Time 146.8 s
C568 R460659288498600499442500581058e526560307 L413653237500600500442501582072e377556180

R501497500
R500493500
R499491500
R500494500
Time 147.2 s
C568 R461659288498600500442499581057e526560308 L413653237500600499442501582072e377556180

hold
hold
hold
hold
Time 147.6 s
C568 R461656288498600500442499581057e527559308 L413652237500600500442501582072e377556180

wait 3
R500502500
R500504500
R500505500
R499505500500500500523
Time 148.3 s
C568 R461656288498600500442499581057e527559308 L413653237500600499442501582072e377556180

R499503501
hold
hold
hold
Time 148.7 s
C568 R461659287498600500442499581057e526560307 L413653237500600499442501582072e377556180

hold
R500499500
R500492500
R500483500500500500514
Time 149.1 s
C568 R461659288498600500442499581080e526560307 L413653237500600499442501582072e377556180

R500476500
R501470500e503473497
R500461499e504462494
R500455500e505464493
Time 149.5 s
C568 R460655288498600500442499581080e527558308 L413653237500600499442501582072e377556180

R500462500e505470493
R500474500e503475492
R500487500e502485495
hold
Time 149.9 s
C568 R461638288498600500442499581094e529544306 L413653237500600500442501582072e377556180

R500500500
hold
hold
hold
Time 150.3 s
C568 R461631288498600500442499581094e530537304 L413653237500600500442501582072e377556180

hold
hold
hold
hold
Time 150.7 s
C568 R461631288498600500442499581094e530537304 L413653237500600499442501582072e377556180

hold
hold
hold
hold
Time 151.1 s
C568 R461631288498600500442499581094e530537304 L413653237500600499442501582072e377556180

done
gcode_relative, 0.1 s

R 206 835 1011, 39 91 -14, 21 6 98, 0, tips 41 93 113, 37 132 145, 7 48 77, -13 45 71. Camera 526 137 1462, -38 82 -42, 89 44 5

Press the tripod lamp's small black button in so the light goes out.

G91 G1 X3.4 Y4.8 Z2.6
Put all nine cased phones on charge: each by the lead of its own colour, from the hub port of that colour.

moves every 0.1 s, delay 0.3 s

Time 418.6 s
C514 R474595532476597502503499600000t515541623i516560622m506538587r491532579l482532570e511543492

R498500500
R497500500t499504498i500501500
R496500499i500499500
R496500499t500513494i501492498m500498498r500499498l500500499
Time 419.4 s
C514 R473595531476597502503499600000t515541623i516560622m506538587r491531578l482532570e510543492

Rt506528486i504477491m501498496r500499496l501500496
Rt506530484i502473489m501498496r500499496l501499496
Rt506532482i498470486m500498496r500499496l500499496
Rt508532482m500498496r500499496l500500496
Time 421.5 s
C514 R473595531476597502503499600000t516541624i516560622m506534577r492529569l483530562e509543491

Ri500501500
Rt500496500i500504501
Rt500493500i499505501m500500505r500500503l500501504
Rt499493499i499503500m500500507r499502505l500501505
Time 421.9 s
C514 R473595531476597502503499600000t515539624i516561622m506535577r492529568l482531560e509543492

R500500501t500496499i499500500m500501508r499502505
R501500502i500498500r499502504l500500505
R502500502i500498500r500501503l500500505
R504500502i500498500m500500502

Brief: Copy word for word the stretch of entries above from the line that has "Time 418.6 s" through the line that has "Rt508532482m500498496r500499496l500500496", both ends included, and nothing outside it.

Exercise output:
Time 418.6 s
C514 R474595532476597502503499600000t515541623i516560622m506538587r491532579l482532570e511543492

R498500500
R497500500t499504498i500501500
R496500499i500499500
R496500499t500513494i501492498m500498498r500499498l500500499
Time 419.4 s
C514 R473595531476597502503499600000t515541623i516560622m506538587r491531578l482532570e510543492

Rt506528486i504477491m501498496r500499496l501500496
Rt506530484i502473489m501498496r500499496l501499496
Rt506532482i498470486m500498496r500499496l500499496
Rt508532482m500498496r500499496l500500496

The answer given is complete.